From 1969 to 1979 I was a Lecturer in Mathematics with Special Interests in Education at the Mathematics Institute at the University of Warwick. In those days Warwick mathematics buzzed with activity, as it still does. Warwick became the premier pure mathematics research centre in the country. For this reason, when I attended any Mathematics Education activity, I was treated with abnormally high respect, which, frankly, was a new experience. I had few tasks to do which amounted to half a mathematician’s chores, including just 30 hours lecturing a year. Several of the courses I taught became course text-books co-written with Ian Stewart, which are all still available today in their second or third editions: Foundations, Complex Analysis, Algebraic Number Theory and Fermat‘s Last Theorem.

In my second year (January-April 1971) the family, consisting of myself, Sue, 4 year old Rebecca and 3 month old Christopher travelled to Princeton where I was a visiting research fellow working with Michael Atiyah. It was here that I met Hassler Whitney, a highly respected mathematician who had turned his attention to teaching young children. It was here I decided to turn fully to being a mathematics educator. I first met cherry ice-cream too and ate it by the gallon (An American gallon is actually only 4/5 of an English gallon, so it was not as much as all that.) The result was that I put on some weight. Hassler took me into New York to visit a project he was involved in in Greenwich Village. We travelled to Penn Station and he asked what method I would like to use to get down to the Village. I said, the same as he used himself. As we walked out of the station he said, “In New York, I run!" and sped off down the avenue. I puffed along in his wake doing my best to keep up with someone who was about twice my age as New York policemen looked twice at this perspiring fat guy chasing after a skinny old man. This was long before the days of fitness and long-distance running.

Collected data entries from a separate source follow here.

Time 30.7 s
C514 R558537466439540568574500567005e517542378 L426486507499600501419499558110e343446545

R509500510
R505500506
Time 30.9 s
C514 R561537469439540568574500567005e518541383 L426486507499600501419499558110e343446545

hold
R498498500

During my time in New York, I visited several times to see operas and broadway shows. It is an exciting but often unfriendly town. On my first visit I took Rebecca. Having promised her I would take her earlier in the week, I could not let her down when the temperature dropped to 6°F. It was windy and freezing cold. I stopped a New York policeman and asked him the way to the Rockerfeller Center (which happened to be about 50 yards away). He looked and said, “Ya gotta dollar?”, to which I replied, “Yes.” He turned on his way and called over his shoulder, “then buy a map!”

Back in England, I now began my task of converting myself seriously from a mathematician to a mathematics educator, which was difficult at the time because the only relevant research was either Piagetian stage theory, or psychological stimulus-response. More general materials about teaching and learning mathematics did not exist, at least, not until Richard Skemp published his famous little book on The Psychology of Learning Mathematics. In the mid-seventies, I started investigating students’ conceptions of university mathematics and this eventually led to my conversion into a mathematics educator.

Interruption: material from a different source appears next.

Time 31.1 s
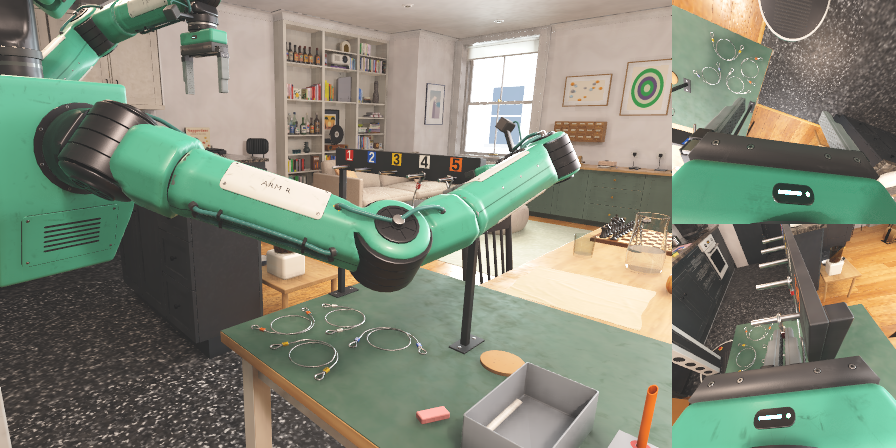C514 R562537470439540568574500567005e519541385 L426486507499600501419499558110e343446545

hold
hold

In 1976 I attended my first ever overseas conference, paid entirely by the department. This was the International Congress of Mathematics Education at Karlsruhe in Germany. I saved money by staying in a student room instead of a hotel and there met a group of friendly German students. One of them had sold his motorbike to a wine-maker who had paid him in wine. He sold a good Riesling Kabinett for one mark 70 and a great Auslese for two marks 70. I bought loads and was the purveyor of my own wine at parties, where mine was far superior to that provided by the conference. I formed links with mathematics educators in Montreal which led to me going to Canada on study-leave.

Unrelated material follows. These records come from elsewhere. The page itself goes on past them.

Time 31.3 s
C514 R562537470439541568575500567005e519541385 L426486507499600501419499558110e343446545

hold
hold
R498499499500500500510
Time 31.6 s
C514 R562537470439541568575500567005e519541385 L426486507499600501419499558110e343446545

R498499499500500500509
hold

The best part of the conference was the formation of the International Group for the Psychology of Mathematics Education which held its first meeting at Utrecht in 1977. There I met Shlomo Vinner who invited me to Jerusalem. It was the true beginning of my transition from mathematics to mathematical thinking. However, I am getting ahead of myself. Before going on to more academic developments, I need to return to my music.

[The story continues here ...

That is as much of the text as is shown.